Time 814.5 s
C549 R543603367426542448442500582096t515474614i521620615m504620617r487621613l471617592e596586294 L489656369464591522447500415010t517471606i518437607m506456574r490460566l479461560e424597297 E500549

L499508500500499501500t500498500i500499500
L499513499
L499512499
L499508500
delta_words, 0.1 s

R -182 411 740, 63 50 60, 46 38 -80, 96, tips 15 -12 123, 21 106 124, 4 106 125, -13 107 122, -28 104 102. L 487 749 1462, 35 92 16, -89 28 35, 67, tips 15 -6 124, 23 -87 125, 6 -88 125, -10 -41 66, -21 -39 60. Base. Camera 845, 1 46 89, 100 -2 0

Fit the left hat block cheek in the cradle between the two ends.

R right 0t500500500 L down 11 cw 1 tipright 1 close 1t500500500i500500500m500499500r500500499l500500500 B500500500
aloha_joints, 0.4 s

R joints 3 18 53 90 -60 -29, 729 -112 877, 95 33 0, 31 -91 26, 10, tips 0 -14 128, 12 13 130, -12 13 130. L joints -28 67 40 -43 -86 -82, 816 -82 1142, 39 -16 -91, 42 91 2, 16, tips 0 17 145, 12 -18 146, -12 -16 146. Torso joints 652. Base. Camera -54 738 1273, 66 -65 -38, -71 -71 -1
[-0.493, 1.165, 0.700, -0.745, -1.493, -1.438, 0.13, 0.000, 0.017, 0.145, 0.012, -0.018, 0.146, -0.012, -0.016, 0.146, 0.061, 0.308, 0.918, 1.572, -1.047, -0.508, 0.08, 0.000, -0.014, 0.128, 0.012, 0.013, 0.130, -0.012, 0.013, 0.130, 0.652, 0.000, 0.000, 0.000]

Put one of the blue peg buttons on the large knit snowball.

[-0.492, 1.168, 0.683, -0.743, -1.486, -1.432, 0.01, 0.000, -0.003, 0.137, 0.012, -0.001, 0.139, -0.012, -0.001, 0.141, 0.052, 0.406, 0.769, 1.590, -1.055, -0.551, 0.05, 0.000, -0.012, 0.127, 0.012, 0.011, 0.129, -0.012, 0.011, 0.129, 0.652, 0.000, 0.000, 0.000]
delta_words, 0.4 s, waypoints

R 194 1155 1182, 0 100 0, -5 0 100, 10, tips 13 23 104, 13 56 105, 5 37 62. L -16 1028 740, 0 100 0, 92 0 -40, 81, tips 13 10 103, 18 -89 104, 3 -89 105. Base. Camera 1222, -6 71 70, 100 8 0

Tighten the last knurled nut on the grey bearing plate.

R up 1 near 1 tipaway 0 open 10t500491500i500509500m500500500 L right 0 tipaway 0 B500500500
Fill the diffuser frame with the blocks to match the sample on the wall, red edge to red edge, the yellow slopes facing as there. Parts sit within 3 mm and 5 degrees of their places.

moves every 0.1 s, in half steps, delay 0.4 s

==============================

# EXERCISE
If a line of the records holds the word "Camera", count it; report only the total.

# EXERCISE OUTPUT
3